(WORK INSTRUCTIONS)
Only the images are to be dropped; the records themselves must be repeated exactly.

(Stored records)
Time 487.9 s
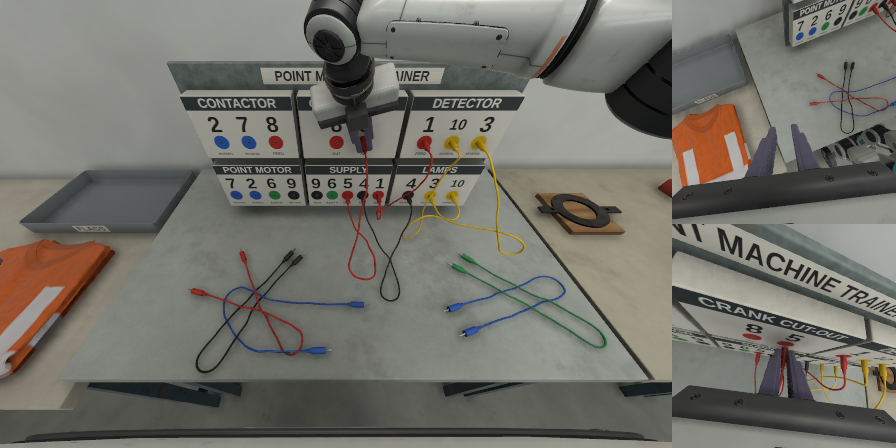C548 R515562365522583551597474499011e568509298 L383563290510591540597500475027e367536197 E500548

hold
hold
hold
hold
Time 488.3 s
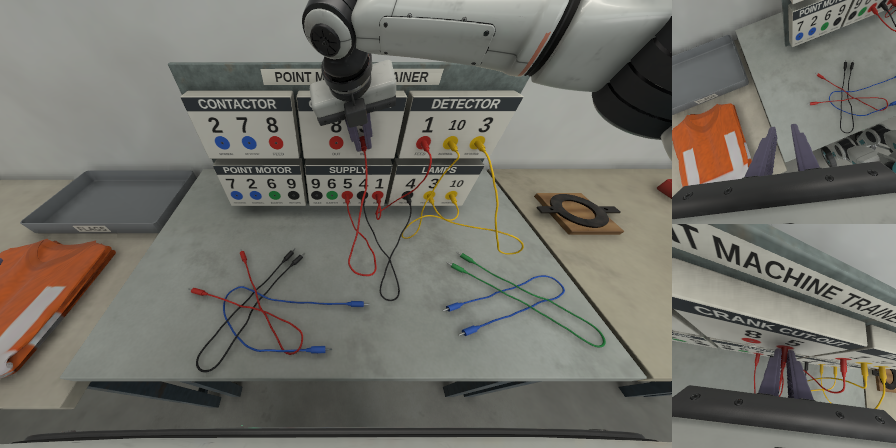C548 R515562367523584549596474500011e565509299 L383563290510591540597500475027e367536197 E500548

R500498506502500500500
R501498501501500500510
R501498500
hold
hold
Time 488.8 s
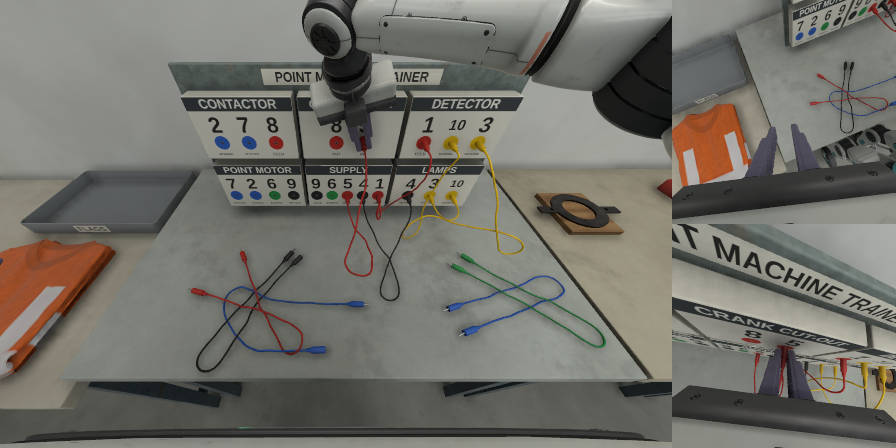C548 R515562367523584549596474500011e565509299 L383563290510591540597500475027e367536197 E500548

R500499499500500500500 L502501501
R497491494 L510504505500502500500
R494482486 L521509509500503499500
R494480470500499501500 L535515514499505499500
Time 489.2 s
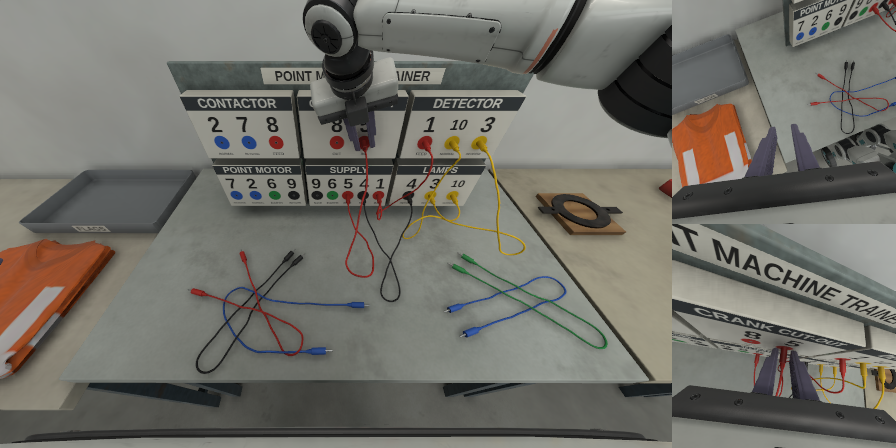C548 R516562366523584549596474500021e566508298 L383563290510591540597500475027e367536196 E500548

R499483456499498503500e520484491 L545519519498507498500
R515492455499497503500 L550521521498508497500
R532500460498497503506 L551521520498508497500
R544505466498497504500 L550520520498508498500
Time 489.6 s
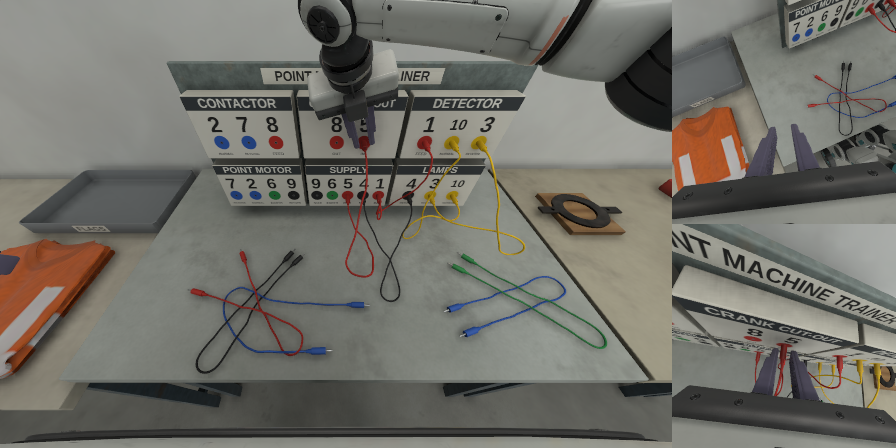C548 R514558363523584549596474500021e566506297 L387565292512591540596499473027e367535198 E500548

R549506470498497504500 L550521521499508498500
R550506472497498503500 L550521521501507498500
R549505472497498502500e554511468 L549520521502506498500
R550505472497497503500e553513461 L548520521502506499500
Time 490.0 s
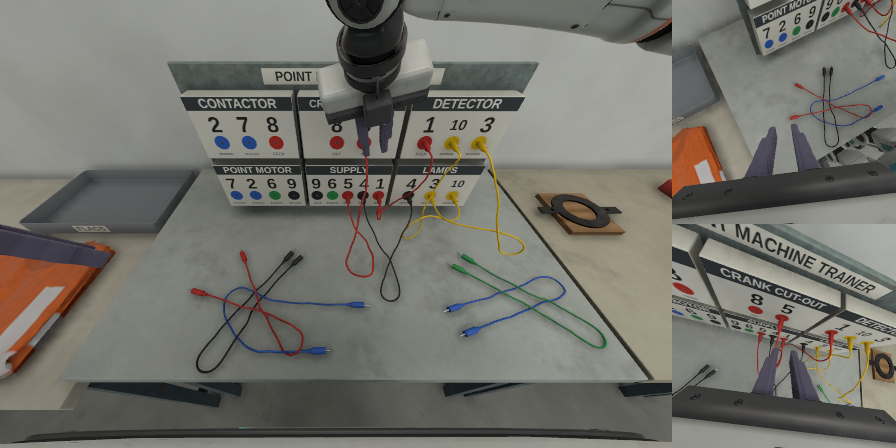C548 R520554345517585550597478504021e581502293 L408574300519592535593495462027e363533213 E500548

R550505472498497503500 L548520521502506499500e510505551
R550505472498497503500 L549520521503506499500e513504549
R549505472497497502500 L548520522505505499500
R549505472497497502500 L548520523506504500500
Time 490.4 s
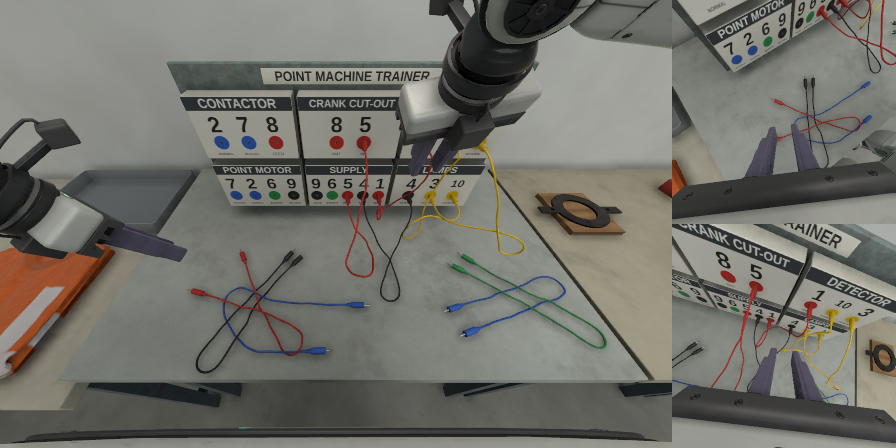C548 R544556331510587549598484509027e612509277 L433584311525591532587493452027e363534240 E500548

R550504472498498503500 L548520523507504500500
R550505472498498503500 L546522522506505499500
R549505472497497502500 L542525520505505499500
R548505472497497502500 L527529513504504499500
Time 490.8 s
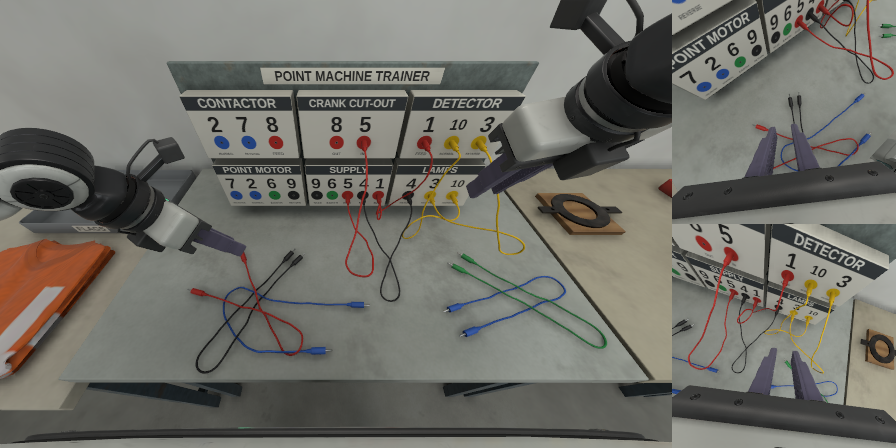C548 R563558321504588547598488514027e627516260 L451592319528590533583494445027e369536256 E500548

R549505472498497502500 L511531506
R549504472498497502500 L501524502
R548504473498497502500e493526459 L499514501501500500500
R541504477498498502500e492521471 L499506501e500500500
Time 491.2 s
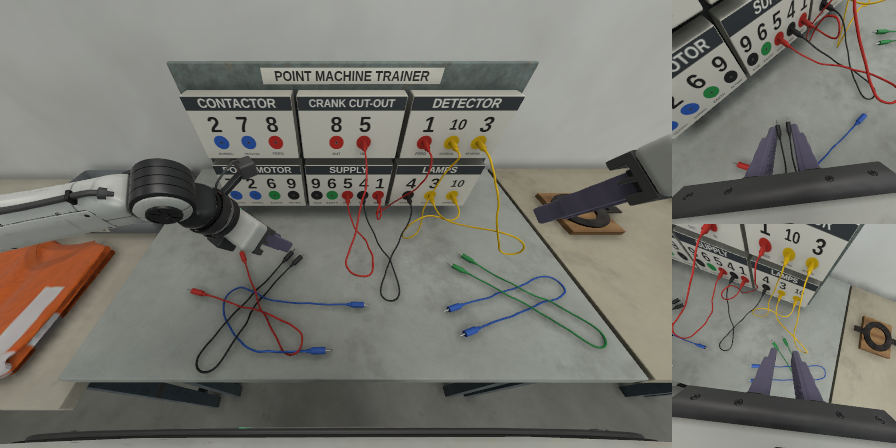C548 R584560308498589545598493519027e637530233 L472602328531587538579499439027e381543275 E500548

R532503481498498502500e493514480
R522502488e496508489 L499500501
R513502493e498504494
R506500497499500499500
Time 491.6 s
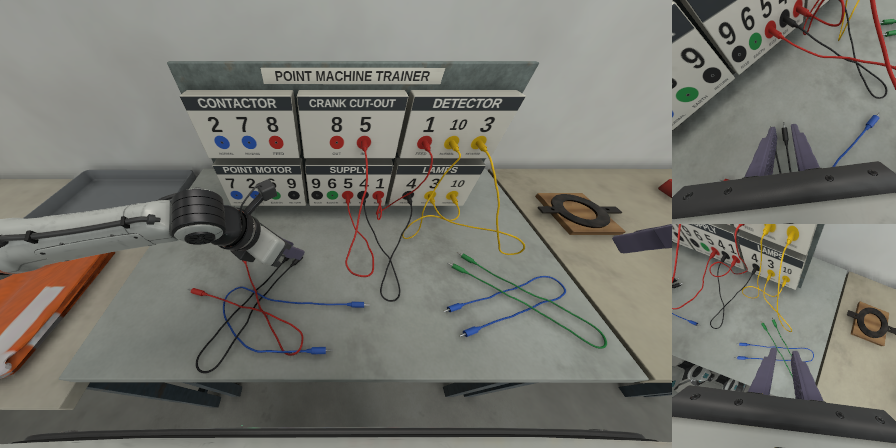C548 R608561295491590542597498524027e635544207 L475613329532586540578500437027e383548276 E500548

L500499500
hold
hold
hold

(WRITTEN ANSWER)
Time 487.9 s
C548 R515562365522583551597474499011e568509298 L383563290510591540597500475027e367536197 E500548

hold
hold
hold
hold
Time 488.3 s
C548 R515562367523584549596474500011e565509299 L383563290510591540597500475027e367536197 E500548

R500498506502500500500
R501498501501500500510
R501498500
hold
hold
Time 488.8 s
C548 R515562367523584549596474500011e565509299 L383563290510591540597500475027e367536197 E500548

R500499499500500500500 L502501501
R497491494 L510504505500502500500
R494482486 L521509509500503499500
R494480470500499501500 L535515514499505499500
Time 489.2 s
C548 R516562366523584549596474500021e566508298 L383563290510591540597500475027e367536196 E500548

R499483456499498503500e520484491 L545519519498507498500
R515492455499497503500 L550521521498508497500
R532500460498497503506 L551521520498508497500
R544505466498497504500 L550520520498508498500
Time 489.6 s
C548 R514558363523584549596474500021e566506297 L387565292512591540596499473027e367535198 E500548

R549506470498497504500 L550521521499508498500
R550506472497498503500 L550521521501507498500
R549505472497498502500e554511468 L549520521502506498500
R550505472497497503500e553513461 L548520521502506499500
Time 490.0 s
C548 R520554345517585550597478504021e581502293 L408574300519592535593495462027e363533213 E500548

R550505472498497503500 L548520521502506499500e510505551
R550505472498497503500 L549520521503506499500e513504549
R549505472497497502500 L548520522505505499500
R549505472497497502500 L548520523506504500500
Time 490.4 s
C548 R544556331510587549598484509027e612509277 L433584311525591532587493452027e363534240 E500548

R550504472498498503500 L548520523507504500500
R550505472498498503500 L546522522506505499500
R549505472497497502500 L542525520505505499500
R548505472497497502500 L527529513504504499500
Time 490.8 s
C548 R563558321504588547598488514027e627516260 L451592319528590533583494445027e369536256 E500548

R549505472498497502500 L511531506
R549504472498497502500 L501524502
R548504473498497502500e493526459 L499514501501500500500
R541504477498498502500e492521471 L499506501e500500500
Time 491.2 s
C548 R584560308498589545598493519027e637530233 L472602328531587538579499439027e381543275 E500548

R532503481498498502500e493514480
R522502488e496508489 L499500501
R513502493e498504494
R506500497499500499500
Time 491.6 s
C548 R608561295491590542597498524027e635544207 L475613329532586540578500437027e383548276 E500548

L500499500
hold
hold
hold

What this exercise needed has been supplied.